There's a term, coercive control, which describes such violence and sexual assault as part of a larger campaign of domination, which is why it was always about control, never about losing control. Blaming the victim is another tactic in a campaign of control and power, and it has often worked. It still does. Male violence was a given, and it was women who were supposed to alter their lives to avoid it and who were blamed not only by attackers but by society if we didn't succeed.

This was not just personal intimidation or gaslighting--in cases like that of Harvey Weinstein, whole teams of lawyers, spies, and aides were deployed to allow Weinstein to continue his decades of sexual assaults. The legal system cooperated in many ways, including with NDAs (non-disclosure agreements) – legal instruments used to silence victims over and over (though in 2019, California banned them in cases of sexual assault or harassment).

I grew up long enough ago that women's clothes and lipstick and dancing and laughter and smiles and being present at this event or being out alone or out at that hour and being pretty much anything but a nun in a locked room holding a machete was considered an invitation. Stuff like saying "no" did not revoke that invitation, which lay not in your agency, but your essence. You were the invitation, whether you liked it or not. It was your fault for being embodied and on the same planet as men who wanted something from you. Women made men rape them by being too attractive, though children and ancients (and nuns) also got raped.

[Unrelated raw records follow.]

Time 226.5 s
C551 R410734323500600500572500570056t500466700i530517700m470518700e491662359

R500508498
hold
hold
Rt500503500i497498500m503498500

Women also made their partners cheat on them by not being attractive enough. We were supposed to walk a spider-silk tightrope between too attractive and not attractive enough. Of course that tightrope was always breaking and women were (and still are in the eyes of misogynists) too much or not enough or both at once. In the horrific rape case on trial in France last year, in which Dominique Pelicot drugged his wife and raped her and offered her to dozens of others to rape, he blamed her for what he did. Newsweek reported that he said "it was her own fault for not agreeing to go swinging with him, according to a psychologist who testified at his trial." And then a lot of the men he solicited blamed him for their decision to sexually assault a deeply unconscious older woman (or claimed they assumed he could give consent for his wife). They blamed him, he blamed her.

"She made him do it" operates in politics too. The most recent example is Trump's declaration that somehow Ukraine's President Zelensky was responsible for Russia's invasion of his country, declaring "But he should never have let that war start.” The war began with Russia's invasion of Crimea in 2014, well before Zelensky's presidency and well into Putin's, so there's that. As Aaron Blake at the Washington Post notes, "Since the war’s earliest days, Trump has frequently talked around any sort of blame being cast on Putin.... Almost every comment deprives Putin of agency and casts what’s happened as a result of the Biden administration’s (and now Zelensky’s) failings." Trump envoy Steve Witkoff blamed Ukraine too, saying Russia was "provoked," as if Ukraine was wearing a miniskirt.

"Fair or Not, Zelensky Is Angering Trump. Is His Style Hurting Ukraine?" asks an outrageous headline in the New York Times, over a "news analysis" that asserts "his approach to the Trump administration has fallen flat with the White House, engendering not empathy but hostility from the American president." Trump thinks Zelensky should've placated Putin, and the New York Times thinks Zelensky should placate Trump, but nothing will sufficiently please the Russian dictator and his American fanboy short of a full-fledged surrender of much or all of Ukraine's territory and sovereignty. The readers' comments were almost universally furious at this framing, and some of them noted the "she made him do it" logic.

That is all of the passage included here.